Page MenuHomeFreeBSD

Fixes for dreaded assert in jemalloc page allocator AKA mmap(MAP_ANON) providing non-zeroed pages
Needs ReviewPublic

Authored by kib on Sun, Nov 23, 9:51 AM.
Tags
None
Referenced Files
F137501764: D53891.id166990.diff
Mon, Nov 24, 12:27 AM
F137476938: D53891.id.diff
Sun, Nov 23, 8:03 PM
F137476935: D53891.id166990.diff
Sun, Nov 23, 8:03 PM
F137476904: D53891.id166987.diff
Sun, Nov 23, 8:03 PM
F137476458: D53891.diff
Sun, Nov 23, 7:56 PM
F137474748: D53891.id166990.diff
Sun, Nov 23, 7:35 PM
F137474408: D53891.diff
Sun, Nov 23, 7:32 PM
F137470259: D53891.id166987.diff
Sun, Nov 23, 6:45 PM

Details

Reviewers
alc
markj
Summary
vm_object_coalesce(): any of these conditions must prevent coalesce

When either there is more than one reference to the object, or the
object size does not exactly match the next start, or OBJ_ONEMAPPING is
not set, we cannot safely coalesce.  We might corrupt some other valid
mapping or a shadow chain doing it.

Debugging help from:    mmel


vm_object_coalesce(): simplify

Checked condition for the object size to coalesce make follow-up
re-checking of the object size redundant.  Esp., call
vm_object_page_remove() always if we coalesce.

Debugging help from:    mmel


vm_object_page_remove(): clear pager even if there is no resident pages

Swap pager might still carry the data.

Debugging help from:    mmel


vm_map_insert(): add check that coalescing does not revive stale pages

Debugging help from:    mmel

Diff Detail

Repository
rG FreeBSD src repository
Lint
Lint Skipped
Unit
Tests Skipped

Event Timeline

kib requested review of this revision.Sun, Nov 23, 9:51 AM
kib retitled this revision from Fixes for dreaded assert in jemalloc page allocator (AKA mmap(MAP_ANON) providing non-zeroed pages) to Fixes for dreaded assert in jemalloc page allocator AKA mmap(MAP_ANON) providing non-zeroed pages.
markmi_dsl-only.net added inline comments.
sys/vm/vm_object.c
2201

Just an FYI: Between the KASSERT and the prior if we have: . . . && prev_object->size == next_pindex && . . . so the KASSERT is effectively checking next_pindex > 0 as things are here.

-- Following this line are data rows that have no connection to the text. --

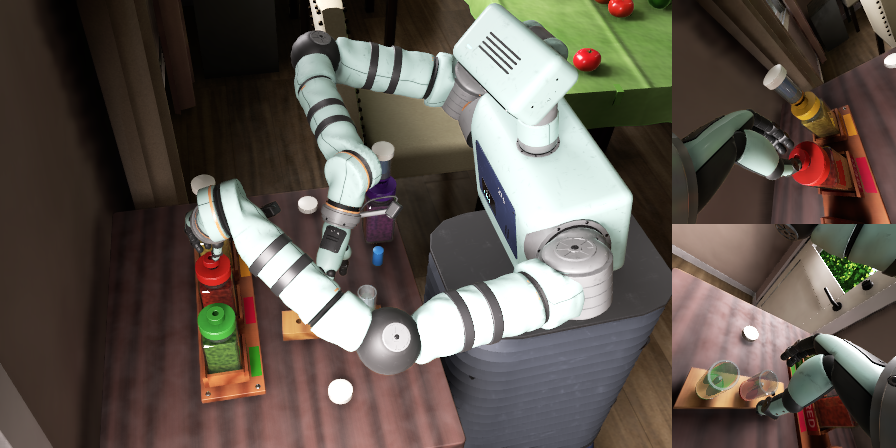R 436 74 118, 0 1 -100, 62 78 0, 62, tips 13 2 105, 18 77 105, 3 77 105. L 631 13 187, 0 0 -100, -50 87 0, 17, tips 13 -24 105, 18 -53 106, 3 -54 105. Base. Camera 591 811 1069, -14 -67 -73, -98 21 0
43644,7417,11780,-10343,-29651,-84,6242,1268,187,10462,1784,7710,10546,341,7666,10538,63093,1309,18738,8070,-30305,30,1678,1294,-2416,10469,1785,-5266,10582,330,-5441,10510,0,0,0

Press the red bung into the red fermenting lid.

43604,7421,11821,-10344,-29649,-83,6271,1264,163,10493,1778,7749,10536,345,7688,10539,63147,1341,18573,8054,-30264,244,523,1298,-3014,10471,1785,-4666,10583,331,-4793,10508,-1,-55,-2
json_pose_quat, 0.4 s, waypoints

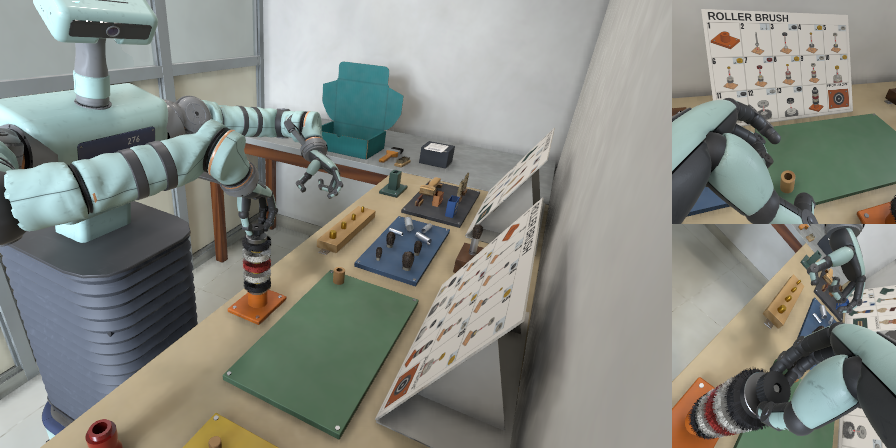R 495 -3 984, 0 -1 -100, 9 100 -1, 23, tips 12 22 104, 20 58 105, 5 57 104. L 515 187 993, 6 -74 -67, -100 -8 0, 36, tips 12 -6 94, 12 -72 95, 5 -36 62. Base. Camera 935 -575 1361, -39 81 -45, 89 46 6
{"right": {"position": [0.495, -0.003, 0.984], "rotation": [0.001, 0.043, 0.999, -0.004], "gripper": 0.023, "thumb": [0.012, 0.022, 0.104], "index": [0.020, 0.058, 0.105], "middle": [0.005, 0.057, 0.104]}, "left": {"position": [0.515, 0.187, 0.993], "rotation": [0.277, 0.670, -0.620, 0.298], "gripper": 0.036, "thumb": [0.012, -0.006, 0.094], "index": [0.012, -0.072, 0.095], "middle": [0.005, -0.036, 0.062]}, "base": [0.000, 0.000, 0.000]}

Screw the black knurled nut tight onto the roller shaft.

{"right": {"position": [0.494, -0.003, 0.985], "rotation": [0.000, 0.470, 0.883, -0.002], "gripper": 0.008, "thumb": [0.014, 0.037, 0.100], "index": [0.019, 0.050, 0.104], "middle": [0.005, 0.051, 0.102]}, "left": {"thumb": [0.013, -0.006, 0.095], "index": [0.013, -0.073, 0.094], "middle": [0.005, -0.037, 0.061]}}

kib marked an inline comment as done.

Drop KASSERT() checking the layout in vm_object_coalesce(). It really outlived its usefulness.

Can you elaborate on what you saw when debugging this problem? In particular, whether the map entries had OBJ_ONEMAPPING set? In principle, the ref_count and size shouldn't be a concern if the object has OBJ_ONEMAPPING set. For example, suppose there is an anonymous mapping (with OBJ_ONEMAPPING set) for the range [A, D). Further, suppose we punch a hole in the middle of that mapping, by calling munmap() on the range [B, C) where A < B < C < D. Now, we have two mappings, [A, B) and [C, D), that both reference the original object, and that object should still have OBJ_ONEMAPPING set. Because OBJ_ONEMAPPING is set, the munmap() should have freed any physical pages and swap space from the object that fell within the range [B, C). So, if a new anonymous mapping is created starting at either B or D, we should be able to safely coalesce it.

In D53891#1231399, @alc wrote:

Can you elaborate on what you saw when debugging this problem? In particular, whether the map entries had OBJ_ONEMAPPING set? In principle, the ref_count and size shouldn't be a concern if the object has OBJ_ONEMAPPING set. For example, suppose there is an anonymous mapping (with OBJ_ONEMAPPING set) for the range [A, D). Further, suppose we punch a hole in the middle of that mapping, by calling munmap() on the range [B, C) where A < B < C < D. Now, we have two mappings, [A, B) and [C, D), that both reference the original object, and that object should still have OBJ_ONEMAPPING set. Because OBJ_ONEMAPPING is set, the munmap() should have freed any physical pages and swap space from the object that fell within the range [B, C). So, if a new anonymous mapping is created starting at either B or D, we should be able to safely coalesce it.

I did not have access to the object state there (all debugging was done remotely).

The situation you described is one of the cases that concerned me. I am not sure that we have a guarantee that doing the coalesce on the object with OBJ_ONEMAPPING flag but ref_count > 1 would not corrupt some other mapping. We need to do vm_object_page_remove(), and in principle that could remove pages which belong to other fragment.